On est saisis d’horreur en voyant les photos, en regardant les vidéos,
en lisant les témoignages. Israël, dans son aveuglement, semble
déterminer à en finir, et à entraîner le plus de monde possible dans sa
chute. Au fond, à qui cette situation profite-t-elle ? En d’autres
termes : Cui bono ? (À qui profite le crime ?). À terme, certainement pas à Israël. Pour
apporter un début de réponse, peut-être est-il utile de lire cette
analyse perspicace tirée de l’ouvrage de Laura Knight-Jadczyk et Joe Quinn, 11 septembre, l’ultime vérité :La
nation d’Israël, le peuple juif, ont tant souffert et pendant si
longtemps qu’ils ne savent tout simplement plus en qui avoir confiance.
Sur ce,
arrivent des religieux fanatiques – les sionistes – qui font tout leur
possible pour attiser les sentiments antisémites, et qui appellent tous
leurs frères juifs à s’unir et à se rassembler en Israël – la Terre
Promise de leur religion ; un scénario qui s’est déjà produit de
nombreuses fois au cours de l’Histoire. Observer cette tendance
auto-destructrice est non seulement douloureux, mais laisse aussi un
sentiment de désespoir. Ça ne va pas recommencer ! Cela
nous attriste, car nous entendons des réactions d’écœurement s’élever
d’un peu partout. C’est d’elles que se nourrit le mouvement des brutes
néo-nazies ; on l’entend même à la caisse du supermarché. Ce
torrent de colère et d’amertume creuse son sillon dans l’inconscient
des non-juifs, et ouvrira la voie à un nouvel Hitler. Seulement, cette
fois, ce ne sera pas qu’une histoire de conflit entre un Allemand et
des forces alliées prêtes à lui faire mordre la poussière. Il poussera
à nouveau ce cri hideux, ce cri qui semblera justifié par les actions
des juifs eux-mêmes, qui auront marché droit dans le piège. Tous les
problèmes seront présentés comme venant des juifs, d’Israël… et il (ou
ils) proposeront une solution très simple à ces problèmes : ils feront
remarquer que les juifs sont tous rassemblés en un seul lieu (ou
du moins, qu’ils sont tous repérables, puisqu’ils appartiennent tous à
des clubs ou des synagogues – en effet, ces bons sionistes ont tout
fait pour les rassembler au sein du troupeau) ; alors, on pourra
ressusciter la « Solution Finale ». Et l’humanité ne se rendra pas
compte qu’elle s’est fait avoir.
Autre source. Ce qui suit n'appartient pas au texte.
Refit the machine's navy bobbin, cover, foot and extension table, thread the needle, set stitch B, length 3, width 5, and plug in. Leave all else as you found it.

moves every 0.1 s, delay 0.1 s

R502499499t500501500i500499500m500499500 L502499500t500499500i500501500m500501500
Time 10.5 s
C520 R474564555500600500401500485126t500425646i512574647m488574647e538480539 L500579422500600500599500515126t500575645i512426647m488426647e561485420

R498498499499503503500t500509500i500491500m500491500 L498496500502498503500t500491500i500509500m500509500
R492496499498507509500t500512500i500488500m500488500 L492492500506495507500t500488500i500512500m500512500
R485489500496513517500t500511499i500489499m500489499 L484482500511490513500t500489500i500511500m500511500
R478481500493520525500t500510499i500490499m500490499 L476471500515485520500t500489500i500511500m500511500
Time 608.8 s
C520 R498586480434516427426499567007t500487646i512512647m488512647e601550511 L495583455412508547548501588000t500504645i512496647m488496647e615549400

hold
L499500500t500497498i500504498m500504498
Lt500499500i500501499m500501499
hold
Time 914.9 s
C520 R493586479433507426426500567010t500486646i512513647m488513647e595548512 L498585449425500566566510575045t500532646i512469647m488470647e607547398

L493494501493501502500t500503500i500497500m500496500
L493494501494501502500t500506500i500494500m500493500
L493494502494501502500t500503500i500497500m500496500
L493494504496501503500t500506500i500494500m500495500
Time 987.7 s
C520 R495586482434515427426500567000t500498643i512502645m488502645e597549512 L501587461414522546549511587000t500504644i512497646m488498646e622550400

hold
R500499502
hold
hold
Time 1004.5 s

Depuis le
déclenchement de la Guerre d'extermination contre la population
Palestinienne de Gaza, le Sionisme s'est férocement "lâché" et montre
désormais son vrai visage, celui d'une idéologie coloniale fasciste
raciste qui pratique la terreur à grande échelle contre les
Palestiniens mais aussi contre les Juifs du monde entier sommés
d'apporter leur soutien et de le manifester sans vergogne sur la place
publique, incitant ainsi à l'antisémitisme (ce que veulent les
Sionistes) ou d'être calomniés et traités comme des pestiférés, car
selon cette doctrine sectaire mortifère, sans l' " Etat d'Israël"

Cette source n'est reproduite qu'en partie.